Mas permaneço com a sensação estupidificante, na minha ignorância já citada. Por que é olhar e pensar, o que é o ser humano? O que é esse mal que extrapola, arrebenta as fronteiras internas desse mesmo ser humano? O mal está aqui, dentro, de mim, diariamente. Não sou, nem de longe, nem por uma fração de segundo, melhor por ficar pensando que as pessoas vibram com a morte de um ser humano, repito, apenas pensando, sem me ater a maiores aprofundamentos. Há que lutar contra o mal interno. Pelas minhas egoísticas razões, talvez. Mas, como uma vez escreveu o Caio Fernando, sinto falta da bondade, sinto nostalgia da bondade. A minha xará Frank, a Anne, escreveu que, apesar de tudo, ainda acreditava na bondade humana. Eu também quero, e mais ainda, quero acreditar na minha.
Mas junto com a crença nisso, tem que haver escudos, permanentes, porque o medo é grande, porque o mal, me parece, tem parcerias muitíssimos perigosas, como a loucura. Essa combinação é tão favorecida, é tão fácil de geminar, brota em qualquer canto. Mais uma vez Caio - 'qualquer avenida de grande cidade é um corredor de hospício', mas, não se enganem - aqui, na minha cidade, que apesar da extensão não tem a feição de "cidade grande", tinha um jovem homem que costumava esmurrar mulheres na rua - derrubou uma moça, enfermeira, com um soco, em frente ao hospital municipal (por que será que ele não derrubou um rapaz, não é mesmo?). Eu mesma, lá pelos 10, 12 anos, fui agredida numa calçada, do nada, ao virar uma esquina. Por uma mulher de rua? Não, que surpresa, por um homem de rua, provavelmente mais um louco. E colegas de escola que eram seguidas (naquele tempo não se usava termos como 'pedofilia'), repito, por homens, claro, e chegavam chorando na aula. Ou a minha ex-aluna, de dez anos, que veio desabafar comigo sobre as investidas, cada vez mais invasivas, do cunhado. Sim, um homem, adulto, casado com a irmã mais velha dela. Virei um fera, fiz relatório, acionei a escola, o conselho tutelar, acordamos a mãe dela pra vida e o cara saiu de perto. Como aquela pimenta me ardeu, e fico pensando em tantas outras que não conseguem desabafar, que não conseguem se safar. Então, eu diria, complementando o que o Caio disse, que qualquer rua de qualquer cidade é um corredor de hospício. E todas essas pessoas seguem soltas, nesse hospício coletivo, algumas domesticando seus instintos, outras simplesmente dando vazão a eles. Não, não feito os animais, deixemos os animais fora desta - eles tem suas próprias leis que cabem à sua espécie.
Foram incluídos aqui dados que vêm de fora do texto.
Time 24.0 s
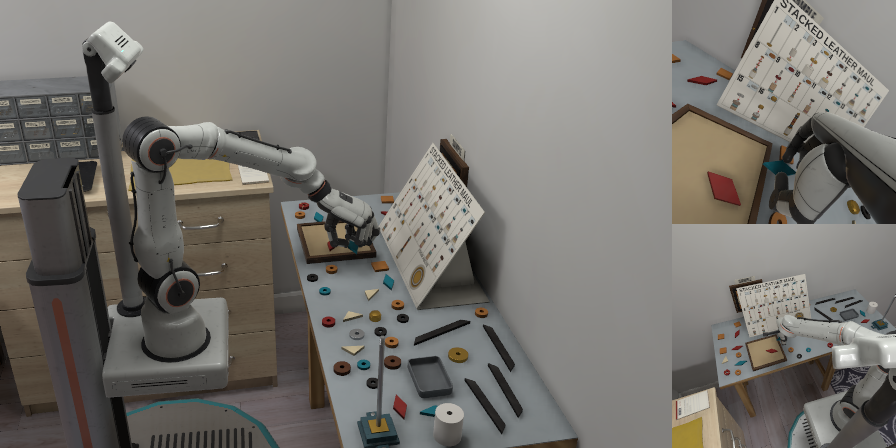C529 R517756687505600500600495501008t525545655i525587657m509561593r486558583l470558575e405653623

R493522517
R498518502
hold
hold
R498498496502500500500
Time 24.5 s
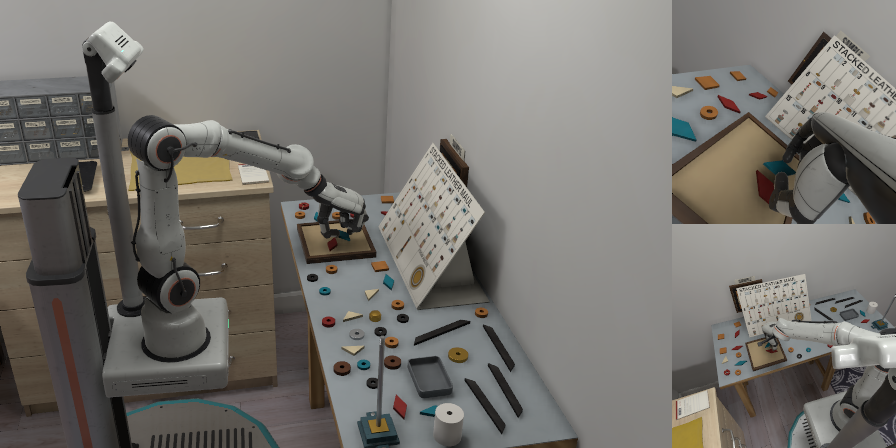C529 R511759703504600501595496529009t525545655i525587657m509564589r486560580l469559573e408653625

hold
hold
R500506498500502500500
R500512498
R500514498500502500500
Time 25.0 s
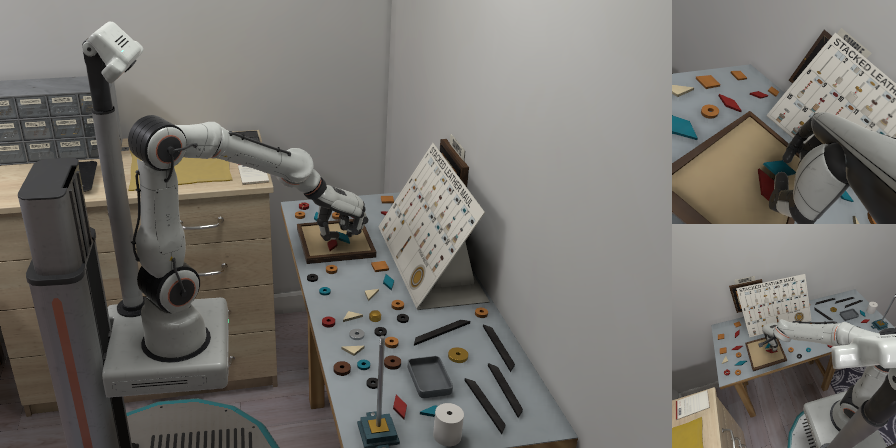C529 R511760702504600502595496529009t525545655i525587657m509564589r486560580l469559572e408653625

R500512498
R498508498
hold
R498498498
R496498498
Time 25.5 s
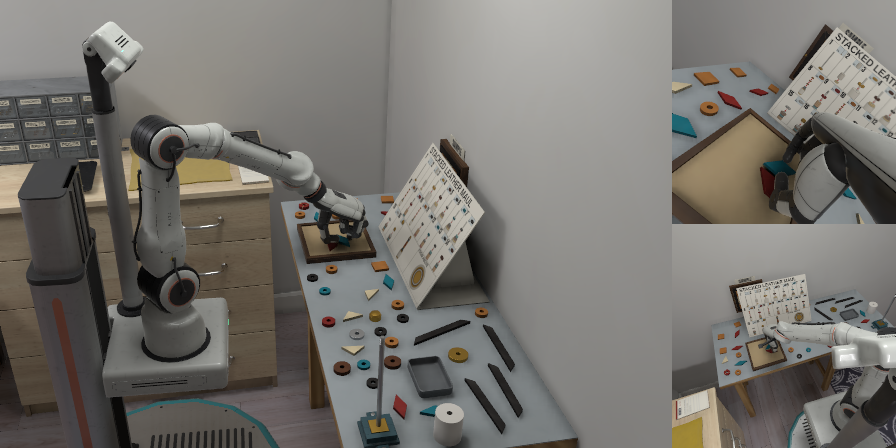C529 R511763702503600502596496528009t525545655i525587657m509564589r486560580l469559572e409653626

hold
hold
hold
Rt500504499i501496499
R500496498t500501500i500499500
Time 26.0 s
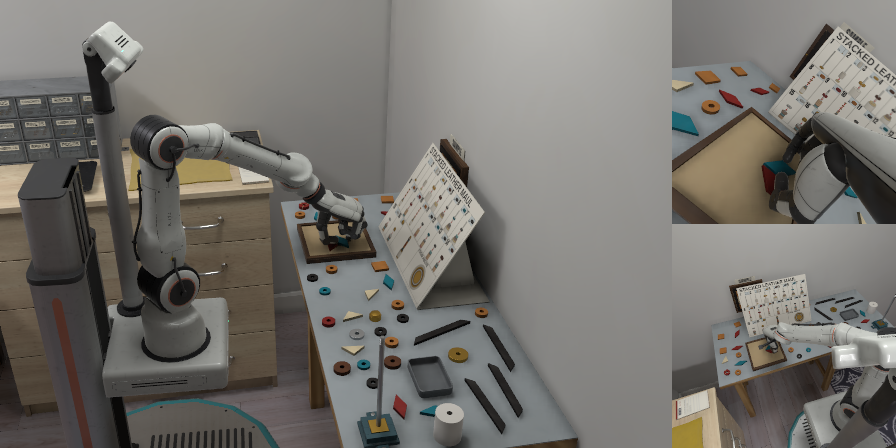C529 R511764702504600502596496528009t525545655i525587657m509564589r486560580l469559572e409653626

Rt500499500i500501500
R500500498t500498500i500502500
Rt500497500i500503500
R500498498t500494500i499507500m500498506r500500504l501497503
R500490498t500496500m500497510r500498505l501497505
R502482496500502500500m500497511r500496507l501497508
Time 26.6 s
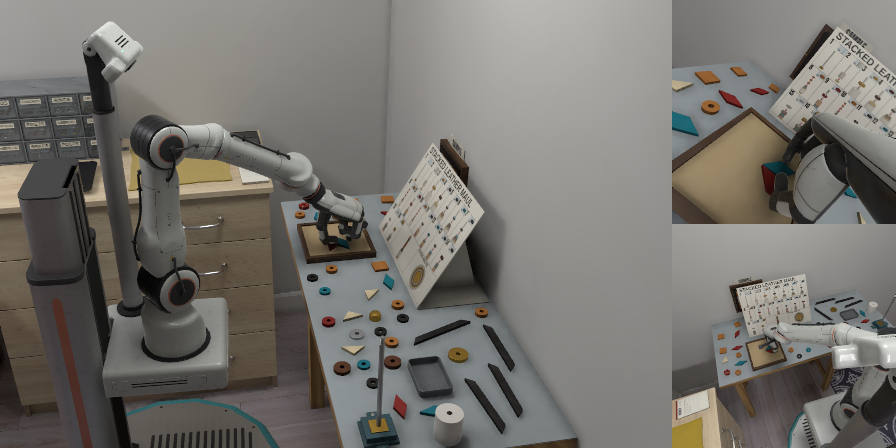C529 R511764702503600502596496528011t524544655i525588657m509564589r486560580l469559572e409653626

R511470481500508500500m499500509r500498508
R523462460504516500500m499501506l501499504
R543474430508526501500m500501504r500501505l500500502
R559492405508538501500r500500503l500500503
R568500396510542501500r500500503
E há que domar nossos fantasmas, nossos demônios, e lidar com o medo. Toda hora o convite é "regue sua plantinha do mal", incessantemente. Onde isso vai parar, é o que todo mundo, todas as religiões, se perguntam, e criam-se refúgios nelas, e em todas as crenças possíveis.
E o Renato Russo sempre me emocionou com aquele verso - "...e você de que lado está? eu estou no lado do bem, com a luz, e com os anjos". Com um pouco de medo, esse agora da pieguice, quero estar nesse lado também, mais que quero, preciso, de luz. A escuridão precisa do contraste, e acho que, se a gente conseguir enxergar melhor o escuro, dá pra viver, quem sabe, até bem com ele, sem deixar que vaze, que se derrame pra fora e contamine, tanto, o outro.